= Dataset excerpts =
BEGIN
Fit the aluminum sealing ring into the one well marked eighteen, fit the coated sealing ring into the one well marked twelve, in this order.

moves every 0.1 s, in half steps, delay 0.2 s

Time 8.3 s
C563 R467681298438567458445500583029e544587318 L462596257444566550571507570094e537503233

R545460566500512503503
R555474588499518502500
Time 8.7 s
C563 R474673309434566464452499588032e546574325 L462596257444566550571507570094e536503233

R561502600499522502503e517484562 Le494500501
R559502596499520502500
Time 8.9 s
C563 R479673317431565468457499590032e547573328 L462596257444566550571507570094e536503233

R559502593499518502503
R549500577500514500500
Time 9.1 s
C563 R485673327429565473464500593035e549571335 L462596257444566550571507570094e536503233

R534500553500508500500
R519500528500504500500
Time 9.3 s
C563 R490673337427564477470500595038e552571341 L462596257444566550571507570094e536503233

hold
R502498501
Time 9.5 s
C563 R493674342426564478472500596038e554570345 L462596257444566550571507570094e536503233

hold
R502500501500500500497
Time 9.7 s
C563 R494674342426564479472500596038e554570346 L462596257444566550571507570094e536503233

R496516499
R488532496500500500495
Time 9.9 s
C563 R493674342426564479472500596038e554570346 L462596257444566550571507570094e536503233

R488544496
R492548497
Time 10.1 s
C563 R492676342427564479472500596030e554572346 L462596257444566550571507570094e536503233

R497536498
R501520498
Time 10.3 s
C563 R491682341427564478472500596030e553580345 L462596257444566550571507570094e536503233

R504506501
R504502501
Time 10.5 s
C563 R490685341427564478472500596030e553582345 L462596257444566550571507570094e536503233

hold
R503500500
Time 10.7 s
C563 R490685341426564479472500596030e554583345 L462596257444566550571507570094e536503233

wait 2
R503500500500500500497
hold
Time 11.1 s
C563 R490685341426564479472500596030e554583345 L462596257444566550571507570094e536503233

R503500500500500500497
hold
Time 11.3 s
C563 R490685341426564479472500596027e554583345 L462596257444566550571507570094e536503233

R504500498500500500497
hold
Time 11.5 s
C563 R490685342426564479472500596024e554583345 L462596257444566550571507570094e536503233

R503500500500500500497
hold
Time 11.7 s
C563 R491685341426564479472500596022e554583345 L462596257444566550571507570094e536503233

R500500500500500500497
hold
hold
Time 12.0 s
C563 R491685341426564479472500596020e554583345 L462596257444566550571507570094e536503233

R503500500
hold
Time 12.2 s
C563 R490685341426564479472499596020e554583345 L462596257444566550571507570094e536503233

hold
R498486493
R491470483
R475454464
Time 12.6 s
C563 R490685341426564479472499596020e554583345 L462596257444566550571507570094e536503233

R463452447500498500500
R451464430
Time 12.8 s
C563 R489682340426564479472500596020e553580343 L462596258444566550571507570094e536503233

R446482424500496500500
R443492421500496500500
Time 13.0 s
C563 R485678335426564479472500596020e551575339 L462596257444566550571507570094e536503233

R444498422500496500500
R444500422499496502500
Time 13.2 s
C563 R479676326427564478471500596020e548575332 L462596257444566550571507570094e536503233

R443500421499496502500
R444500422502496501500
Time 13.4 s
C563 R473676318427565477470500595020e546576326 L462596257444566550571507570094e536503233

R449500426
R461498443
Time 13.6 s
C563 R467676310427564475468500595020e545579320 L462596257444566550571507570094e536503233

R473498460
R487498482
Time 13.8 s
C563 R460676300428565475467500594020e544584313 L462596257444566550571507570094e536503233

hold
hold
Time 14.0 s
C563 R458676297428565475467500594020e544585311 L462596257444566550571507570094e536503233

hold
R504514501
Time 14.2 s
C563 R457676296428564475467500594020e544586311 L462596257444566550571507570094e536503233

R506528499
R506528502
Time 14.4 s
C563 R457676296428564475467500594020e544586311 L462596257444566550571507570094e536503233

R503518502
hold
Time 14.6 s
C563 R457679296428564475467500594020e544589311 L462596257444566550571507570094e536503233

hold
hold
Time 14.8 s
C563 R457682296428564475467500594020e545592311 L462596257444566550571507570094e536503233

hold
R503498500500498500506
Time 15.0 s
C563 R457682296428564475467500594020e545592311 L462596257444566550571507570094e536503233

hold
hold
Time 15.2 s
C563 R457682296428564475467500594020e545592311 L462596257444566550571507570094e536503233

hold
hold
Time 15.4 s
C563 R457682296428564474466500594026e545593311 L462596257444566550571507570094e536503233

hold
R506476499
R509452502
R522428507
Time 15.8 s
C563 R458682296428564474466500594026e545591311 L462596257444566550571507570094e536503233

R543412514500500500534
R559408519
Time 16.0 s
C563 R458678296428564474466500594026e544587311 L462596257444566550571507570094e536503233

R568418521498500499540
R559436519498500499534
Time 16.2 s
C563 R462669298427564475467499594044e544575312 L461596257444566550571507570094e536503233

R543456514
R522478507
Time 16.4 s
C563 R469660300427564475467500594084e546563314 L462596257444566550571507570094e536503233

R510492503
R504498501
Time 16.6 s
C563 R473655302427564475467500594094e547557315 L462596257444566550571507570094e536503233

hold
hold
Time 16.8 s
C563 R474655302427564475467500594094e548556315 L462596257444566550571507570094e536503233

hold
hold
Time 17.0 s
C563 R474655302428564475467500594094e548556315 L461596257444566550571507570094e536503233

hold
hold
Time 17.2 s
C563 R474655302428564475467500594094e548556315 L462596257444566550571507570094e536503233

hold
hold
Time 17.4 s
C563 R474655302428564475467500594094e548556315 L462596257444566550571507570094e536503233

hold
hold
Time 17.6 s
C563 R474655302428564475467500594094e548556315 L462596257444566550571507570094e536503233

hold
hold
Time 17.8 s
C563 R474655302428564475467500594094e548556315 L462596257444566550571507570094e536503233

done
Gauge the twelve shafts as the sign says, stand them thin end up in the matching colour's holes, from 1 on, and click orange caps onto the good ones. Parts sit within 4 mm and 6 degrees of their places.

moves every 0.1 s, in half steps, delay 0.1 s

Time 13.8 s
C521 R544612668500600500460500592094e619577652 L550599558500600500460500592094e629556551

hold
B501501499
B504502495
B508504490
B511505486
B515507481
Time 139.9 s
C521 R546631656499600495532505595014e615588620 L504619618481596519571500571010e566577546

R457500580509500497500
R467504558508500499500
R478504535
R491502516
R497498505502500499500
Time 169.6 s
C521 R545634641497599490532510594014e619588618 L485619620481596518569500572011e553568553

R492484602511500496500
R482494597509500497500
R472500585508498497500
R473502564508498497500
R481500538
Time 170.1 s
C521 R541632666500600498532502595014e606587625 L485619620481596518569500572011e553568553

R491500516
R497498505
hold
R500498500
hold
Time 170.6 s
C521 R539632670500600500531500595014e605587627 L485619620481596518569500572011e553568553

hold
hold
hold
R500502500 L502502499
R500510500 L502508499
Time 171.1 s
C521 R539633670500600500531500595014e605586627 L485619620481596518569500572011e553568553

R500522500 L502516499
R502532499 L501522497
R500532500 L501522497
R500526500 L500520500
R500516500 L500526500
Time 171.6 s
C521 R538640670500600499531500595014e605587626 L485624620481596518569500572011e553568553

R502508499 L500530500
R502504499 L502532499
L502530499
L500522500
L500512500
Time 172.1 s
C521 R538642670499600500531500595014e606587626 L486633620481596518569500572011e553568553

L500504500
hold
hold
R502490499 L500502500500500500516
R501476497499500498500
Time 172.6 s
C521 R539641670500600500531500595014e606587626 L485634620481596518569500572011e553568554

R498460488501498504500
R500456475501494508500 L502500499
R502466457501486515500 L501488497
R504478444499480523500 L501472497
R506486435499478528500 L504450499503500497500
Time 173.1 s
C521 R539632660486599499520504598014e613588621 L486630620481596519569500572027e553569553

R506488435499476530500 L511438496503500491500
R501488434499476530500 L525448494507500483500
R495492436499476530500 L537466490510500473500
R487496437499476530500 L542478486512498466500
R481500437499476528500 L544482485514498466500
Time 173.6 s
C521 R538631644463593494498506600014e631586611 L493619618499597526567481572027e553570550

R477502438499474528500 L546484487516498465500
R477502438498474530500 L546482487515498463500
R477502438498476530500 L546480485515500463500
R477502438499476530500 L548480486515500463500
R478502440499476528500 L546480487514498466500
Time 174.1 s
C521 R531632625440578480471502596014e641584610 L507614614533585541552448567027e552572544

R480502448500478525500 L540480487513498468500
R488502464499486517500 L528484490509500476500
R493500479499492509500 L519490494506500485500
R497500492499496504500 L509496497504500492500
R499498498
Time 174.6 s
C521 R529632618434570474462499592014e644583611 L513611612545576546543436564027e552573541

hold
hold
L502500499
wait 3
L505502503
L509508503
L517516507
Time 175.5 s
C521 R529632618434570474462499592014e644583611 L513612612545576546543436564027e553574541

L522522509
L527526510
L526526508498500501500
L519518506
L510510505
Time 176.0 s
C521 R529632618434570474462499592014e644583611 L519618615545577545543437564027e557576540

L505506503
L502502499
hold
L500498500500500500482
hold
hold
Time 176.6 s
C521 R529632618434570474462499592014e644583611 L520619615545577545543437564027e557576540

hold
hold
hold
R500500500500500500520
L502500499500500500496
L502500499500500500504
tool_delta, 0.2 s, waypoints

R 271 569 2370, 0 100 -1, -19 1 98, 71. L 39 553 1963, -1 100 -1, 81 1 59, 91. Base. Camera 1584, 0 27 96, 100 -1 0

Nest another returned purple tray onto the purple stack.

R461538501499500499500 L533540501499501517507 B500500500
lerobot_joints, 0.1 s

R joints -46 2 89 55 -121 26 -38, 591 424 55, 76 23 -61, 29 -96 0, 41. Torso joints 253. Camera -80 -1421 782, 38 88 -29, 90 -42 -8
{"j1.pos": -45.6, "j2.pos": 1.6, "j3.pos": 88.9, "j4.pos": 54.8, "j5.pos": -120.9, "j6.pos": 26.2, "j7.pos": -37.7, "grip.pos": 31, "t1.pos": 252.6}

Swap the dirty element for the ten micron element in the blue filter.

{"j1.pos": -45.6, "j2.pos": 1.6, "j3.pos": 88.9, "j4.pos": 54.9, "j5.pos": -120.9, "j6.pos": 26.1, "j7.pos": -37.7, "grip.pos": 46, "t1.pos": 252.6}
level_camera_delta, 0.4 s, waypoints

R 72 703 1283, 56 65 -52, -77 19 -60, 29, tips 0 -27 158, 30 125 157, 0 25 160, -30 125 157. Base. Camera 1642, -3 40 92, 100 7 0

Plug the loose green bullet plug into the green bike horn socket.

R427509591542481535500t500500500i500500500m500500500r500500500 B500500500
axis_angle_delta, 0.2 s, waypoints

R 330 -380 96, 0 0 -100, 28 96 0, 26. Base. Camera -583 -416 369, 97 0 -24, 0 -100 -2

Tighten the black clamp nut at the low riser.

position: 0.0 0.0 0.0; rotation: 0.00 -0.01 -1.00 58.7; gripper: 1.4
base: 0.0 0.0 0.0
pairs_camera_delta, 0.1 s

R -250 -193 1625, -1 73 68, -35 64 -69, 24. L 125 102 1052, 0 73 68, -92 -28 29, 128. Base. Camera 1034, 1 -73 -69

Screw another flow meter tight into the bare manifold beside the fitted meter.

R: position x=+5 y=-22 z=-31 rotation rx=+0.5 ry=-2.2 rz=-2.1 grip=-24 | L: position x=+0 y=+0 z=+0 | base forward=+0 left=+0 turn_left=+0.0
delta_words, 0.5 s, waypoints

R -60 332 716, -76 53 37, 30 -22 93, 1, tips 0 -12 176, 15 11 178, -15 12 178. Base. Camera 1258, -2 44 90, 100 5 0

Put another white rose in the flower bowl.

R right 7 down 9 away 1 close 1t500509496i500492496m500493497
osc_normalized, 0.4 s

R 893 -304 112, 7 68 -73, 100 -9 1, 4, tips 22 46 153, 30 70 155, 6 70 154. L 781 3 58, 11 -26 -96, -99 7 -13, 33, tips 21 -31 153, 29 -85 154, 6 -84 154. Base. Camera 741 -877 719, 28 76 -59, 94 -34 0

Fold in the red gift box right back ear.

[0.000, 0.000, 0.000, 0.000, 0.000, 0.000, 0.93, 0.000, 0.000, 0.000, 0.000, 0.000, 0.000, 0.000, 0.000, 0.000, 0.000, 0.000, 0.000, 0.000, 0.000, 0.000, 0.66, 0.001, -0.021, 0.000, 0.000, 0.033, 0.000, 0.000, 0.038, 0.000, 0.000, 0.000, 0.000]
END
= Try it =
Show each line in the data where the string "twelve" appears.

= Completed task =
Fit the aluminum sealing ring into the one well marked eighteen, fit the coated sealing ring into the one well marked twelve, in this order.
Gauge the twelve shafts as the sign says, stand them thin end up in the matching colour's holes, from 1 on, and click orange caps onto the good ones. Parts sit within 4 mm and 6 degrees of their places.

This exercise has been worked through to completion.